Fog is a cloud of tiny water droplets that forms at ground level and is thick enough to limit horizontal visibility to less than 1 kilometre. The presence of heavy and extended periods of fog in the Indo-Gangetic Plains is one of the major weather hazards, impacting road transportation, aviation, the economy and public life in general. So, it is essential to be able to detect the fog in time, in order to deal with a large number of influence factors. The ground observations, which are manual and automatic visibility measurements, are limited in spatial and temporal coverage. The satellite products especially from geostationary platforms have the advantage of temporally continuous data over a large spatial extent. The present work is on the retrieval of fog from geostationary satellite data over Indo-Gangetic Plains. The state-of-art fog products over IG plains are Fog/Low stratus clouds and that too doesn’t have good accuracy during dawn and dusk. In this research, the emphasises is on the retrieval of pure foggy pixels during the whole day including dawn and dusk. The algorithm has been developed using Random Forest (RF) machine learning techniques. The data used is of MSG (Meteosat second generation) SEVIRI (Spinning Enhanced Visible and Infrared Imager) onboard Meteosat-8 and ground visibility data. The SEVIRI has capability to provide data in 11 spectral bands at 3 km resolution and in one high resolution visible (HRV) band at 1 km resolution every 15 minutes. The sensor has wavelengths ranging from visible (0.56 µm) to thermal infrared (14.40 µm) region of EM spectrum. The ground data used are acquired from Surface synoptic observation (SYNOP) and Meteorological Aviation Routine Weather Reports (METAR). A total of 11 METAR stations and 121 SYNOP stations are available in the study area.

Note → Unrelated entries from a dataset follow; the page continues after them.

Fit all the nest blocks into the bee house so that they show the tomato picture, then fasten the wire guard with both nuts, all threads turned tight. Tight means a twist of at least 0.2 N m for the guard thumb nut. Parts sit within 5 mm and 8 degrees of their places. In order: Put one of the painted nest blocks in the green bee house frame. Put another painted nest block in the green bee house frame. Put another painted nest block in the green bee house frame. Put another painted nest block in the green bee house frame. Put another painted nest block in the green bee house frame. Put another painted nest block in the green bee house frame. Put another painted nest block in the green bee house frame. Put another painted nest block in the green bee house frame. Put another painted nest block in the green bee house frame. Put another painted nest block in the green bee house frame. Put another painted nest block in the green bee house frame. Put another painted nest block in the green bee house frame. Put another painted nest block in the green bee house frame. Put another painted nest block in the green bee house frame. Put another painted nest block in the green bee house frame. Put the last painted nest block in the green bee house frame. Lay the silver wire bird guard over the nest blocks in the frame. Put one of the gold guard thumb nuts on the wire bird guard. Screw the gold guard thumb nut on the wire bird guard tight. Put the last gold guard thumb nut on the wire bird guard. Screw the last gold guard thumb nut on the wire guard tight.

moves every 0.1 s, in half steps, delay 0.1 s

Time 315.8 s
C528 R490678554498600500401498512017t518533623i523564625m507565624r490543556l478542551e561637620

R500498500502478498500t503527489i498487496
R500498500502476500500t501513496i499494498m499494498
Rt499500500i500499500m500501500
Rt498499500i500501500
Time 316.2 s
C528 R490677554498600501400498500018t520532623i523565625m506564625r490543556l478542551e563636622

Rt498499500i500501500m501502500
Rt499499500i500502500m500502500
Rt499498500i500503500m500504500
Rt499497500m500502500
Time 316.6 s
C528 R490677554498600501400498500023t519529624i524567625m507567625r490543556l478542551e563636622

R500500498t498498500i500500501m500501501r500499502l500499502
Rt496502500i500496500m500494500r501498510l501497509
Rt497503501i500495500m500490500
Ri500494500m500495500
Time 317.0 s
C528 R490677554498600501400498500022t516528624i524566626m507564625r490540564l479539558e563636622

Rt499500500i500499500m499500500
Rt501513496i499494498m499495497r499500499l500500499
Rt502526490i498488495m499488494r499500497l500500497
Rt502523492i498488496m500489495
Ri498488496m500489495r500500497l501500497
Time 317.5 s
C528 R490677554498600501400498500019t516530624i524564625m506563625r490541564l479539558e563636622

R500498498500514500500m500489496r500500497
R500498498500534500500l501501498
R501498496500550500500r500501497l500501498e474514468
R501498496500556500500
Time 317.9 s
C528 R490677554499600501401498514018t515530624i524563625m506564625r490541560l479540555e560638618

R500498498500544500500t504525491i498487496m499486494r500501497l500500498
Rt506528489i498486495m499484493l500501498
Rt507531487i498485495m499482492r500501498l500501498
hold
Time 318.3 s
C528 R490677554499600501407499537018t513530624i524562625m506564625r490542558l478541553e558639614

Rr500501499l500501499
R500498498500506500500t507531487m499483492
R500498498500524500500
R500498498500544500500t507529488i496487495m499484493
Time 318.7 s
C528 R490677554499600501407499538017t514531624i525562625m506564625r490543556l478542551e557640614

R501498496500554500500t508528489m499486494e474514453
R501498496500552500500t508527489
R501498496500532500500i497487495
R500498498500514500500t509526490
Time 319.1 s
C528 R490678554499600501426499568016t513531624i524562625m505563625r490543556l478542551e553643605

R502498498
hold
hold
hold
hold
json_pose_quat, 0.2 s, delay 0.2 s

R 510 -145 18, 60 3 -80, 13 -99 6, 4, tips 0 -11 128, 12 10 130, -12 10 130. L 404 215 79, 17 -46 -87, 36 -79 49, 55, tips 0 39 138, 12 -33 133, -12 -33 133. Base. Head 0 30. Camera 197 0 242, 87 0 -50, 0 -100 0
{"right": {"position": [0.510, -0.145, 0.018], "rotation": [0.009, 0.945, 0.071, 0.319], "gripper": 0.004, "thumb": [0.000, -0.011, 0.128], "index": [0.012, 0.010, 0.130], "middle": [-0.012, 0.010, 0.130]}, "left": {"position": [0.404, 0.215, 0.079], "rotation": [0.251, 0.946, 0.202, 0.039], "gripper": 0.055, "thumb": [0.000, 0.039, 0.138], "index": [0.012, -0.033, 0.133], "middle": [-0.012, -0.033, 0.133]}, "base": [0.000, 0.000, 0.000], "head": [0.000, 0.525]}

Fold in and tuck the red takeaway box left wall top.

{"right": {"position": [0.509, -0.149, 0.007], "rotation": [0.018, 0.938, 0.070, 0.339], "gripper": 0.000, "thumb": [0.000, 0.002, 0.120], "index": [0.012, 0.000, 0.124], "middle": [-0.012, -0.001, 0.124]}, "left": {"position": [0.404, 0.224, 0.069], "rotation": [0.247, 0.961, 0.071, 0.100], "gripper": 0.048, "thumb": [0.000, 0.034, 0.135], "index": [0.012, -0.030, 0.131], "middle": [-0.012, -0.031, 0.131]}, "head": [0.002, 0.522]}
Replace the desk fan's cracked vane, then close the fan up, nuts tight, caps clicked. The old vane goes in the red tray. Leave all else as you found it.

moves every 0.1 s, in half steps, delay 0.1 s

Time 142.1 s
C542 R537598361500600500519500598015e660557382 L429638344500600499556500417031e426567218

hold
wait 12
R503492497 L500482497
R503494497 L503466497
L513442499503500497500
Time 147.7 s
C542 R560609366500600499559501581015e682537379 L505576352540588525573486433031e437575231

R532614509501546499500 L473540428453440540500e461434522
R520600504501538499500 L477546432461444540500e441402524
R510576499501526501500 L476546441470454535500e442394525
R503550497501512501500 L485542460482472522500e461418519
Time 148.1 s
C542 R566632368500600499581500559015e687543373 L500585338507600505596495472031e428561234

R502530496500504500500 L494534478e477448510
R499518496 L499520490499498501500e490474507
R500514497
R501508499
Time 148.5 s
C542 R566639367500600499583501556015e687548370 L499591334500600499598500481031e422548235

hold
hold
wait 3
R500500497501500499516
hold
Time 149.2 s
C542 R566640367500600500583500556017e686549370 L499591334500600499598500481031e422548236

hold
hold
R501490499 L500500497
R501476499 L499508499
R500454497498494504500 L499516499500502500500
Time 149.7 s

The Random Forest model was trained using SEVIRI data and topography data as inputs and the fog data as target feature. A total of 17,856 images (of three winter seasons i.e. December and January) of SEVIRI are used for the training of RF model. After conducting many experiments and going through many trial and errors a Fog retrieval algorithm was developed to generate a fog map with minimal error. The inputs parameters which are selected here for fog retrieval algorithm includes, the band values from eleven different bands of SEVIRI, some of the band differences and the elevation data. Each parameter contributes to the algorithm’s overall accuracy in its own way. Elevation has the highest importance in the classification of fog, followed by band 1 (0.6 µm) and band 2 (0.8 µm) of SEVIRI. The algorithm developed has been proven capable of detecting fog irrespective of time i.e. day, night, dawn and dusk with high accuracy. Moreover, the final product is the pure fog product rather than Fog/Low stratus clouds. Figure shows typical fog images retrieved during dawn, day, dusk and night on January 7, 2021.

Figure: Fog images retrieved during Dawn, Day, Dusk and Night Time on January 7, 2021
Cross validation results show that the retrieved fog products have good accordance with ground observation data with an overall accuracy of 88% which means the algorithm is successful in classifying 88% of fog and non-fog events. The Hit rate of the classification is 61%, which means that the 61% of foggy pixels were correctly classified.